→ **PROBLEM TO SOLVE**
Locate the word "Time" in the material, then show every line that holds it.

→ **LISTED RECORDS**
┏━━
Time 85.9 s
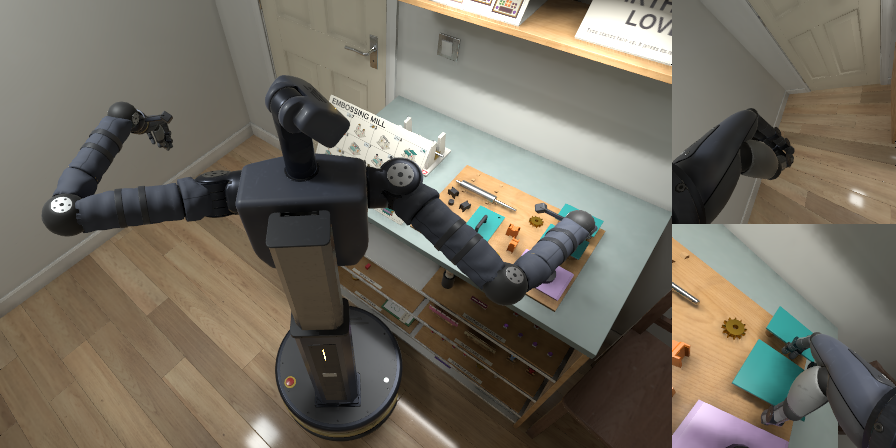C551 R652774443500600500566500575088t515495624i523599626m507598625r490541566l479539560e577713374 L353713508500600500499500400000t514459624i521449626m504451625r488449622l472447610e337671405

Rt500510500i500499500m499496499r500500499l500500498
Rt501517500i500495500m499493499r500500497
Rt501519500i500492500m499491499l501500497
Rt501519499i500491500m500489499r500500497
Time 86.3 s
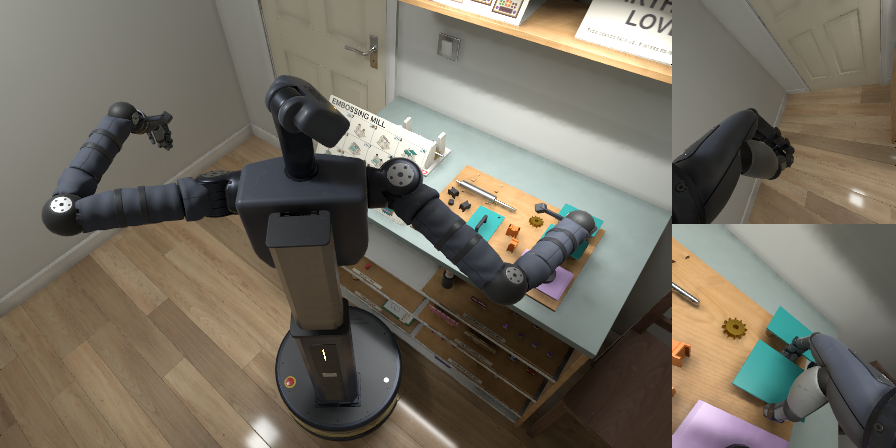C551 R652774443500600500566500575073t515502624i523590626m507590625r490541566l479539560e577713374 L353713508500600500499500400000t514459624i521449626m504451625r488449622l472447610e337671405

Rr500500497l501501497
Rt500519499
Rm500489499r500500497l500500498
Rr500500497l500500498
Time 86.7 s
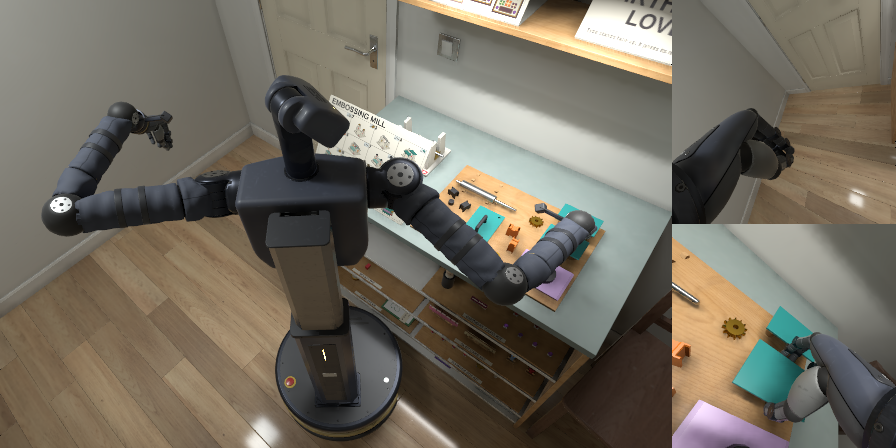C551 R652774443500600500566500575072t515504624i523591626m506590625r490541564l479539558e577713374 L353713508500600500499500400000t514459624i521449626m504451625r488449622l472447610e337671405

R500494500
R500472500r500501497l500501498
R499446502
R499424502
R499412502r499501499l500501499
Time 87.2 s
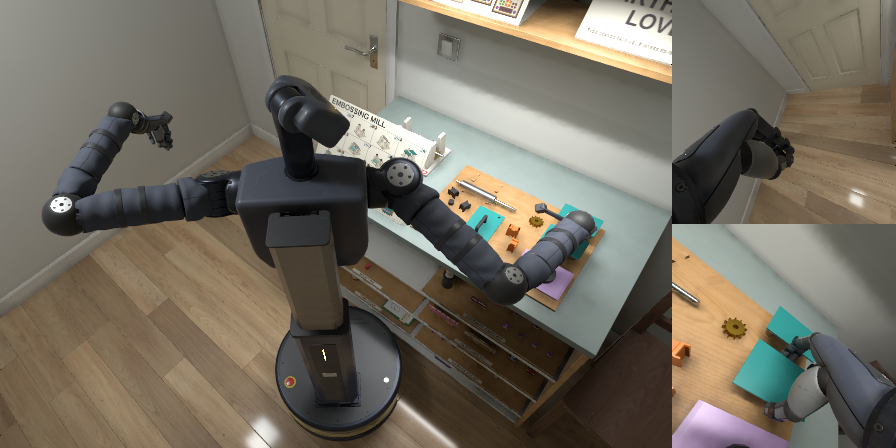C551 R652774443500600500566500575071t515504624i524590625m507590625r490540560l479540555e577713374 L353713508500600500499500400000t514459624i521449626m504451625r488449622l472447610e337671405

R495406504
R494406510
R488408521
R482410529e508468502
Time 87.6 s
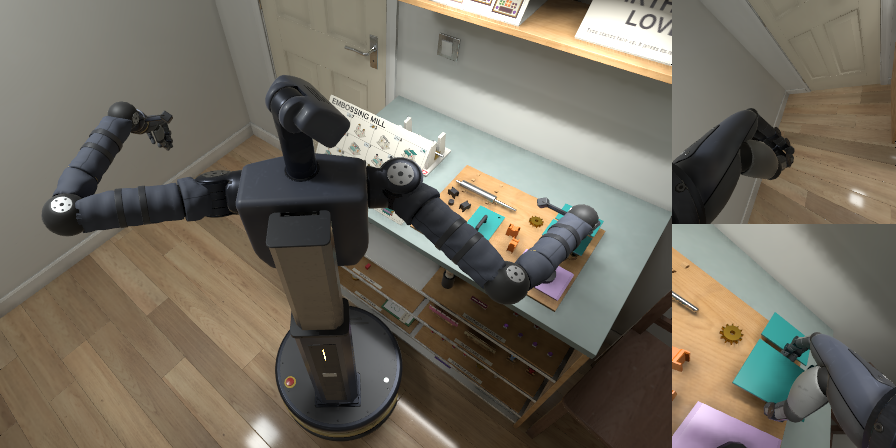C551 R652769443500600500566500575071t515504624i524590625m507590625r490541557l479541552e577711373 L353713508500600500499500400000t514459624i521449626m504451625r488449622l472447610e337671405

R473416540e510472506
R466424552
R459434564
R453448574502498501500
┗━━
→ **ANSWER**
Time 85.9 s
Time 86.3 s
Time 86.7 s
Time 87.2 s
Time 87.6 s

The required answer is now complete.